Institutional rationales: Until its October 2011 incursion into Somalia, the KDF had not engaged in battlefield combat with an enemy force. UN peace operations therefore provides KDF soldiers with valuable first-hand operational experiences abroad. Kenya’s participation in peace operations also exposes the KDF to strategic partnerships with militaries from developed countries which assist in building structural capacities in the ever-evolving modern warfare (including asymmetric warfare currently employed by terrorist groups) as well as opening avenues of access to training facilities and the latest hardware through grants. The International Peace Support Training Centre (IPSTC) in Kenya for instance, is a primarily multi-donor funded asset that provides multinational classroom and seminar instruction at the operational and strategic level. Kenya’s bilateral agreements with the US have in the past covered inter alia support to UN-authorized peace keeping operations as well as funding for major new arms deliveries and increased military training.

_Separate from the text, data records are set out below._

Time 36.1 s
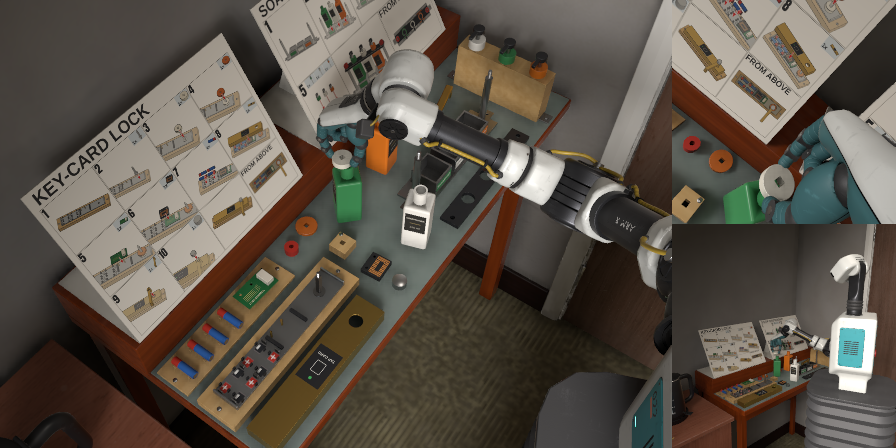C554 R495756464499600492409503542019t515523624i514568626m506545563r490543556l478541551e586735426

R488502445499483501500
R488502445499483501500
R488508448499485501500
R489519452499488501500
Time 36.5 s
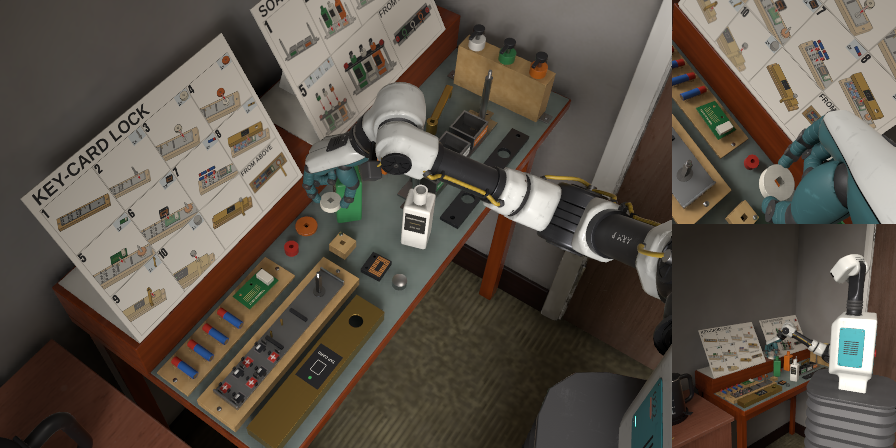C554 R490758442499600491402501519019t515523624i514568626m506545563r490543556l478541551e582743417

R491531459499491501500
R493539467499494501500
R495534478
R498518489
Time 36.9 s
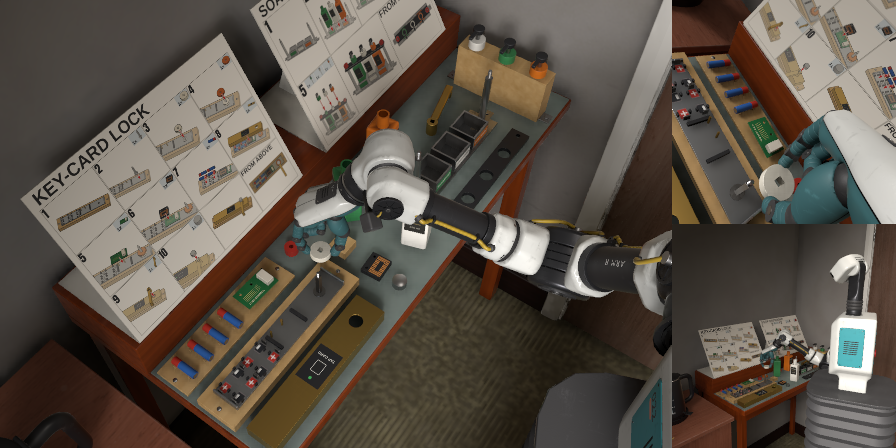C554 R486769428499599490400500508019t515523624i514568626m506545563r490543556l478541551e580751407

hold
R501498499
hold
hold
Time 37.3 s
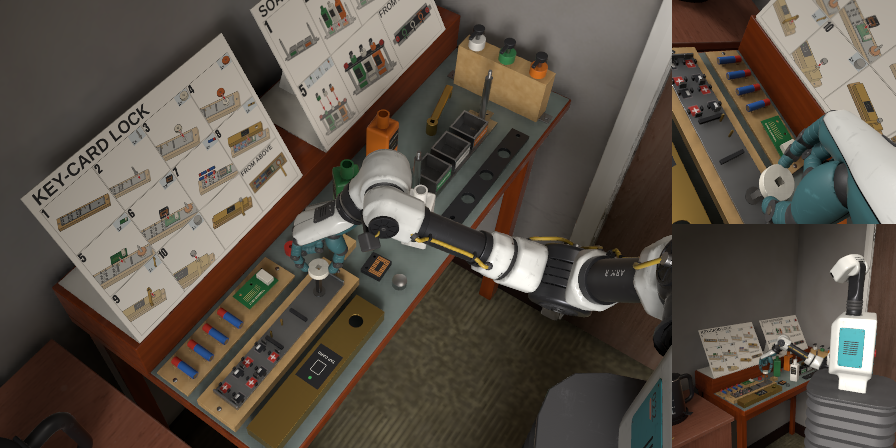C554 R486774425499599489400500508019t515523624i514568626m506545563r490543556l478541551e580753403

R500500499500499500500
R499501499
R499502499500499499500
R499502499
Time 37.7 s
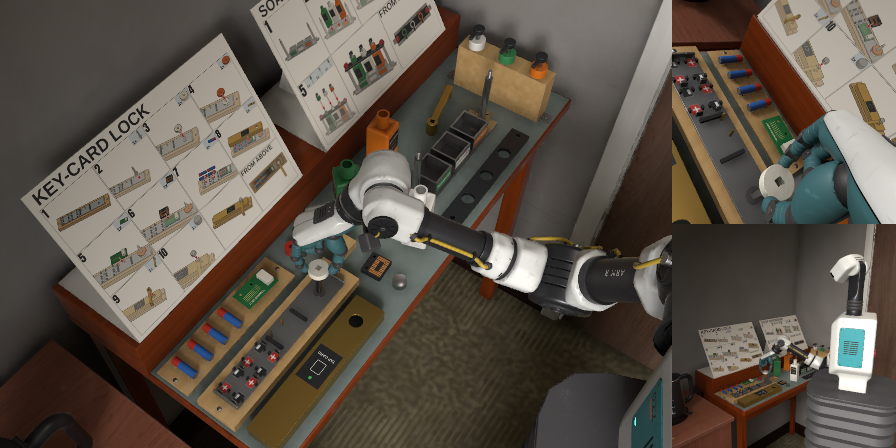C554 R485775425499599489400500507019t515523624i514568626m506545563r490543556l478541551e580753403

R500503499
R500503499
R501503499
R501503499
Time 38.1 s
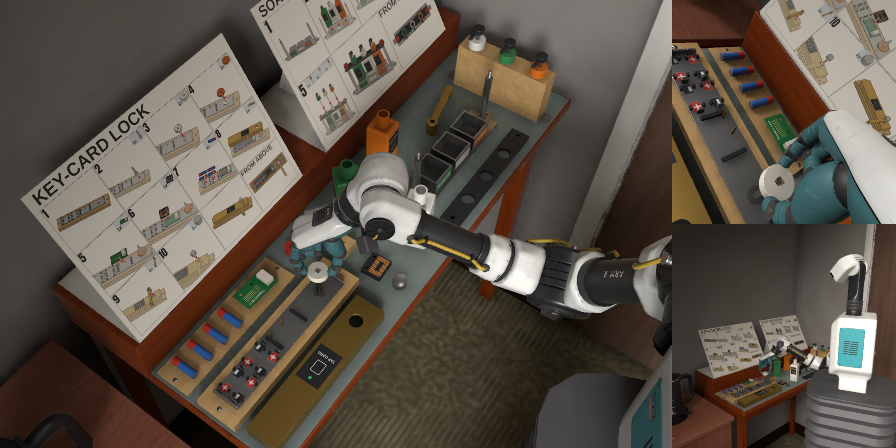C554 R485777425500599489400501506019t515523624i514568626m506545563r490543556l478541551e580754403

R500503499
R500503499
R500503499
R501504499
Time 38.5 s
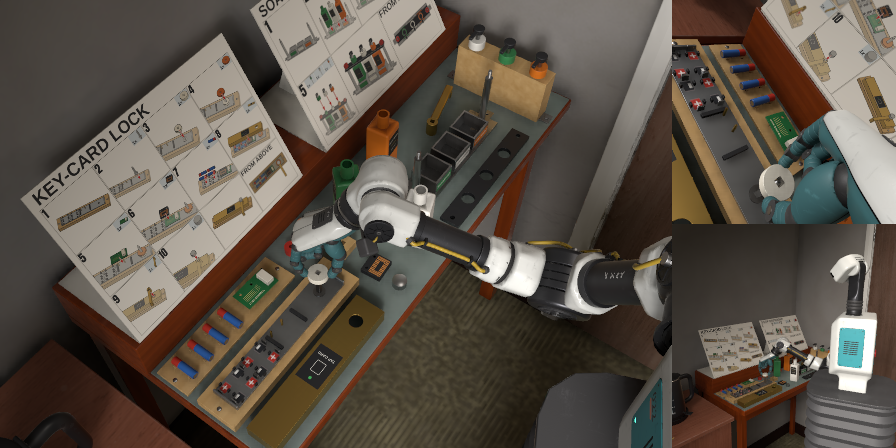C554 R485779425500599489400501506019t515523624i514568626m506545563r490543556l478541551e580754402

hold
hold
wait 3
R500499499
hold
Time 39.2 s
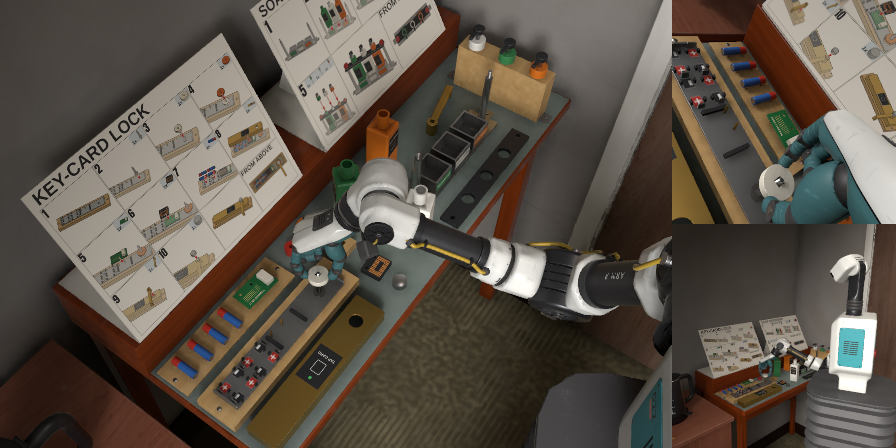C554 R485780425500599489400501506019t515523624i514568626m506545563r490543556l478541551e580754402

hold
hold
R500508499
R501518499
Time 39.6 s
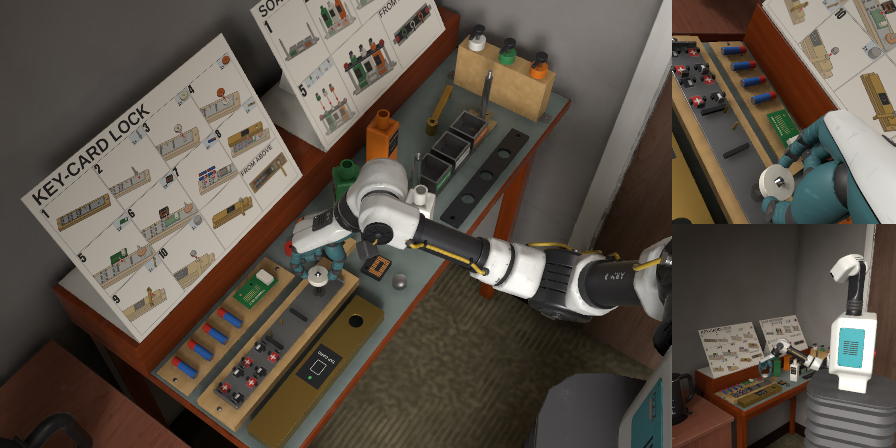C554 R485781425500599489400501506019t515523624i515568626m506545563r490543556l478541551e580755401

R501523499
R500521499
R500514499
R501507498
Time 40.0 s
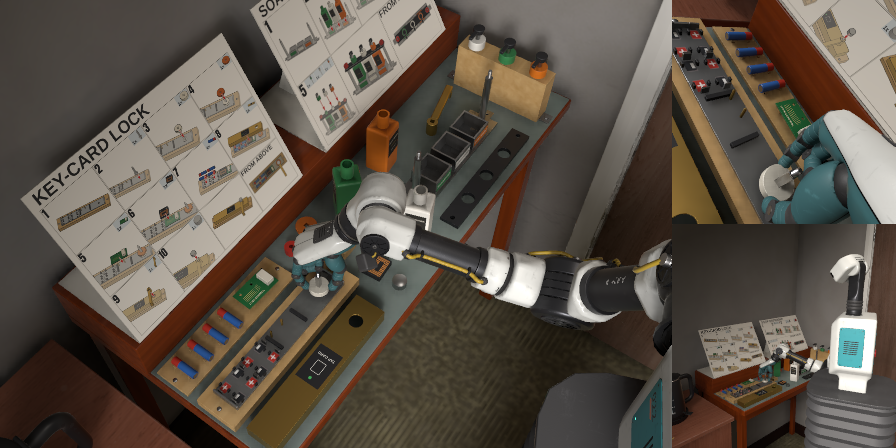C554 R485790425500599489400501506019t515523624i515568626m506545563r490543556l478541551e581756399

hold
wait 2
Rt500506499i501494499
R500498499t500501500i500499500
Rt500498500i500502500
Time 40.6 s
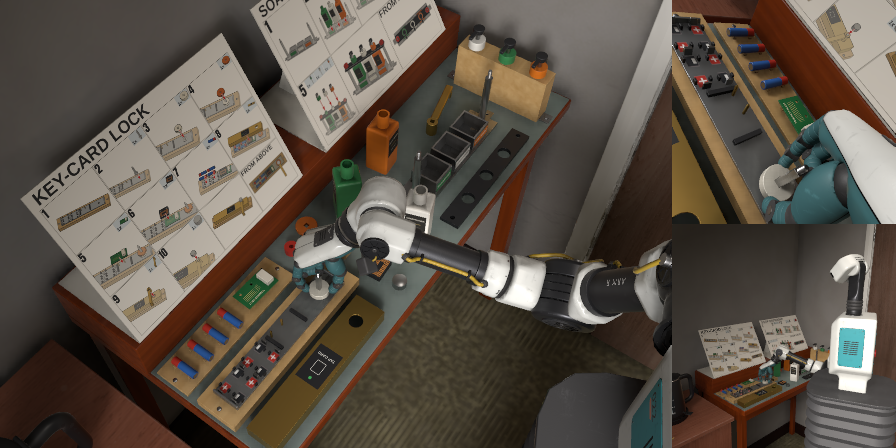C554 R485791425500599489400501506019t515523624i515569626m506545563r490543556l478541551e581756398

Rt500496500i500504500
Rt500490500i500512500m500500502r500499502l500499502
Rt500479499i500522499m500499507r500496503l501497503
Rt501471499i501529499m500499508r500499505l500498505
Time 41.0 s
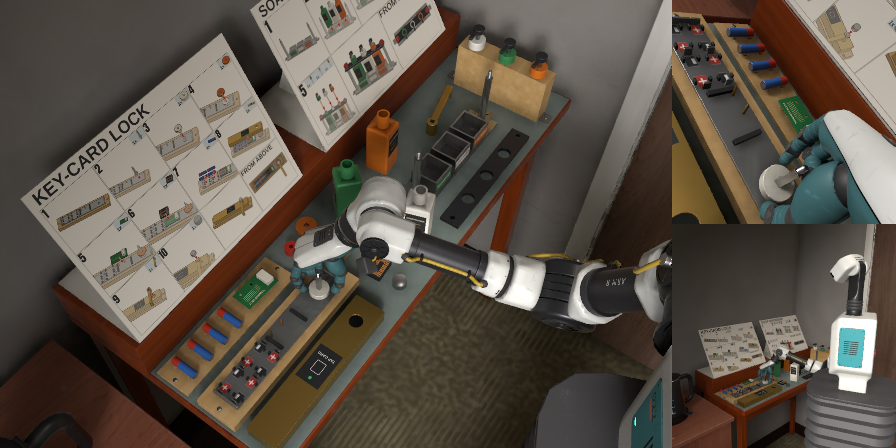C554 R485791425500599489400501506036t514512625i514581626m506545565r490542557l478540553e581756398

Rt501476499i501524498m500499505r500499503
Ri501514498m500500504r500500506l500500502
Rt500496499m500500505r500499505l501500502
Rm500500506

Normative rationales: Kenya’s foreign policy guidelines stipulate that the maintenance of peace is at the heart of the five pillars viz. economic diplomacy, peace diplomacy, environmental diplomacy, cultural diplomacy and diaspora diplomacy. To support the maintenance of peace Kenya participates in several international institutions, including the first and fourth committees of the UN General Assembly. At the continental level, the fact that the bulk of Kenyan troops have deployed to African countries signifies its focus on contributing to the stabilization of Africa. This contributes to the broad vision of the AU Agenda 2063 which envisions an integrated, prosperous and peaceful Africa, driven by its own citizens and representing a dynamic force in the global arena.

Part 4: Barriers to Contributing

Alternative institutional preferences for crisis management: Kenya is a major protagonist in regionalization processes both in economic and security terms. It is a key proponent of the East African Community as well as the Inter-governmental Authority on Development (IGAD). Inasmuch as Kenya has been a big contributor to UN peace operations in the past, there has been a decline in contribution in recent years. This decline correlates with Kenya’s increasing important role within the Africa Peace and Security Architecture and may hint to shifting priorities with regard to contributing to the regional standby force rather than UN missions. As part of this regionalization process, Kenya hosts the Coordination Mechanism of the Eastern Brigade and is also home to the International Peace Support Training Centre, one of the regional training centers for peacekeeping forces in Eastern Africa.

Alternative political or strategic priorities: Kenya is located in a volatile region of Africa. The percolation of these conflicts into Kenya has come with increased internal security challenges that have included terrorist attacks. This has stretched the country’s security resources and it is highly likely that consideration of any new requests to Kenya for deployment to peace operations will be weighed against these domestic challenges.

Difficult domestic politics: The internal security challenges that have plagued Kenya in recent years have had an impact on the perceptions of the public as well as the politicians as far as deployment to peace operations is concerned. It is often the popular sentiment that rather than deploying troops in foreign lands, they should be used in maintaining law and order within Kenya and preventing terrorist acts. For example, insecurity that is attributed to the very presence of Kenyan troops in Somalia has continued to rise and this has frequently led to demands by sections of influential politicians of the withdrawal of Kenyan troops from Somalia. These calls have mainly been because al-Shabaab has demanded that Kenya withdraws its troops from Somalia or face increased terror attacks at home. The increase of these attacks since KDF’s deployment to AMISOM has been used by some politicians as the justification for a withdrawal. Similar demands have not been made for Kenya to withdraw from UNMISS.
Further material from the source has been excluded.